Which growth numbers should a dental practice owner track?
Track a short list that ties effort to results: new patients and where they came from, calls from the area you are investing in, how many callers book, and how well you retain patients over time. These tell you whether your growth is working and where. Ignore vanity numbers like raw impressions or follower counts, which feel good but do not tell you if the practice is growing.
Track what ties effort to results
The useful numbers are the ones that connect what you do to patients who actually book. Start with new patients and where each one came from, so you know which area and which effort is working. Add calls from the neighbourhood you are investing in, and how many of those calls turn into booked visits.

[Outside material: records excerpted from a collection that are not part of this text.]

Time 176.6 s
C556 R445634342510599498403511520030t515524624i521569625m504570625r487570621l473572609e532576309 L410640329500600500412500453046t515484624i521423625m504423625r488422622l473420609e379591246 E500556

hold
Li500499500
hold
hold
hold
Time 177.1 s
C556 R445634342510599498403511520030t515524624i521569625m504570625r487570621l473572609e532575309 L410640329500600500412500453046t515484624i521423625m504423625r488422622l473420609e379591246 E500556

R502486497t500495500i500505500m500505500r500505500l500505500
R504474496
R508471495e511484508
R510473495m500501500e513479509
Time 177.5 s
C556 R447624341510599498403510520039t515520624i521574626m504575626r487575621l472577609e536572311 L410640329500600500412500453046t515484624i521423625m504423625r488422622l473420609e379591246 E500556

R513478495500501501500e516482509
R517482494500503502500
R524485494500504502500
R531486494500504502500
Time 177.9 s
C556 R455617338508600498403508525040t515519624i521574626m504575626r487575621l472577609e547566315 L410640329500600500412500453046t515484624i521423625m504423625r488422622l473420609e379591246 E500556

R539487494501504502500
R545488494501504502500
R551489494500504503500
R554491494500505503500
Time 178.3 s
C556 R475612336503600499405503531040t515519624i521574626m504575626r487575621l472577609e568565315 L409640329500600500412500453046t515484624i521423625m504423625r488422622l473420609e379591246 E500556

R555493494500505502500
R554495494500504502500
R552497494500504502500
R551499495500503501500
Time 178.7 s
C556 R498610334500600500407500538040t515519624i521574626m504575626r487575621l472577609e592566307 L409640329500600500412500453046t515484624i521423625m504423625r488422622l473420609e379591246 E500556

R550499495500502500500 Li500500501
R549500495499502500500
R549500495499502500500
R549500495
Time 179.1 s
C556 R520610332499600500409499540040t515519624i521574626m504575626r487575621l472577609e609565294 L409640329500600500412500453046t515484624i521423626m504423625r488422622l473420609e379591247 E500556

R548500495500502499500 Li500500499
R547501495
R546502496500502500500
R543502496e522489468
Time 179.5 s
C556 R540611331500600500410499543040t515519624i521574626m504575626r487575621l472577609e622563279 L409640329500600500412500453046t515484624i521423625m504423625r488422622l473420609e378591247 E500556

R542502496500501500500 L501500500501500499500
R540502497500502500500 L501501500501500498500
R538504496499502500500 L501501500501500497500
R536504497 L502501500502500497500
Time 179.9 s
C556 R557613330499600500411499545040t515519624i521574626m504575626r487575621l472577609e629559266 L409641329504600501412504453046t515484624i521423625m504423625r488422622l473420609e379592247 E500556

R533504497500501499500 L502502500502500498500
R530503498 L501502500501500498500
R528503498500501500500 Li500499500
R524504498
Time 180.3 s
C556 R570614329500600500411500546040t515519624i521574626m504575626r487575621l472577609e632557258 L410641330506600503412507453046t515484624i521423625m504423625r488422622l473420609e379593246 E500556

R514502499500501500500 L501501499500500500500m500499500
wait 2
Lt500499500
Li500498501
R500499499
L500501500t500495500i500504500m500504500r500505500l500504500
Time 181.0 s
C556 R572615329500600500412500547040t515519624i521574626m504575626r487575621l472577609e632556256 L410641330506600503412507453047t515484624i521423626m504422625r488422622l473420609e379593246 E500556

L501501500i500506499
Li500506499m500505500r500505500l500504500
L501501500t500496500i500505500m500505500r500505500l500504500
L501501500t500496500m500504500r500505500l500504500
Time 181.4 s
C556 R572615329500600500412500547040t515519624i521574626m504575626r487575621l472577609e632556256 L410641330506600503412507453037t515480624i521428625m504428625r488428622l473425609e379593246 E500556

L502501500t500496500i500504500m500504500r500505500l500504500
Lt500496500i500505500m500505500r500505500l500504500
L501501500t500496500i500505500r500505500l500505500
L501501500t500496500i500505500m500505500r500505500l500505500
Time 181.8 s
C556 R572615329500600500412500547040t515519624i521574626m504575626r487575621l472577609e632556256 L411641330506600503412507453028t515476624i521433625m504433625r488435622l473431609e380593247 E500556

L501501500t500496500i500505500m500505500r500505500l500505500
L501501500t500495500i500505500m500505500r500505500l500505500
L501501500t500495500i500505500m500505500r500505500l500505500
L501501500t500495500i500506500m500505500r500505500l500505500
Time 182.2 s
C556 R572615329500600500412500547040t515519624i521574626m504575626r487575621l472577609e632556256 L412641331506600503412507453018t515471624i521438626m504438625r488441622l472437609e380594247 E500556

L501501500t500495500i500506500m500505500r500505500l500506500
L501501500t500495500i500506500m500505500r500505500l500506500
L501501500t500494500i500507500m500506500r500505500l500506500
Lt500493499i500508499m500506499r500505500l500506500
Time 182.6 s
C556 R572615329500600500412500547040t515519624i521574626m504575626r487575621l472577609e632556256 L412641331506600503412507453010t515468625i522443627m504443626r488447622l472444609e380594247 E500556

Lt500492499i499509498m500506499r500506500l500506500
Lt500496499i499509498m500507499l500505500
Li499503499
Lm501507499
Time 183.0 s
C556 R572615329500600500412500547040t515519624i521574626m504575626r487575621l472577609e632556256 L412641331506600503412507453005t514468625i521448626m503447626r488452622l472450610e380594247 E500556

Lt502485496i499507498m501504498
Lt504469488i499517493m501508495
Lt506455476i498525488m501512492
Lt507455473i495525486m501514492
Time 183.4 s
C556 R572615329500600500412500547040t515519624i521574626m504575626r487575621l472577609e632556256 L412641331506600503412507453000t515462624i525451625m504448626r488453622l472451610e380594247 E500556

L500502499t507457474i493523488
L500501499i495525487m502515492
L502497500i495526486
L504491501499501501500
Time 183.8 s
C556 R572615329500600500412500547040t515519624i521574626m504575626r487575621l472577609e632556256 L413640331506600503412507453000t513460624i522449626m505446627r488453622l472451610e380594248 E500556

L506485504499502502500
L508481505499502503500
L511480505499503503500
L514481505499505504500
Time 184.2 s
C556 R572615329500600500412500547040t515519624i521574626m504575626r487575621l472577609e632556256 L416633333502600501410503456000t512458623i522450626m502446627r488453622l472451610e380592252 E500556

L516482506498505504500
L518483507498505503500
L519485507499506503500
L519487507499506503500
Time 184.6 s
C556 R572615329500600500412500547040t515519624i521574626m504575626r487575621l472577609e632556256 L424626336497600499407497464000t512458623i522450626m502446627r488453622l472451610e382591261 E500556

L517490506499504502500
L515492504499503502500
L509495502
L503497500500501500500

Retention is a growth number too
Growth is not only new patients. Keeping the patients you have, and bringing back the ones who drifted, compounds quietly. A practice that tracks retention alongside new patients sees the whole picture rather than pouring new patients into a leaky base. This is why reactivating inactive patients belongs on the same dashboard as new patient counts.
Ignore the vanity numbers
Impressions, likes, and follower counts feel like progress but rarely tell you if the practice is growing. If a number cannot be traced toward a booked patient, treat it as noise. The clearest signal of all is whether the area you chose to invest in is producing calls and visits over time.
The takeaway
Track new patients by source, calls and bookings from your chosen area, and retention. Let the rest go.
Common questions
Do I need expensive software to track this?+
No. Call tracking and a simple habit of asking new patients where they heard of you cover most of what matters. The discipline matters more than the tool.
Why not track social media followers?+
Followers rarely trace to booked patients. If a number does not move toward an appointment, it is not a growth number.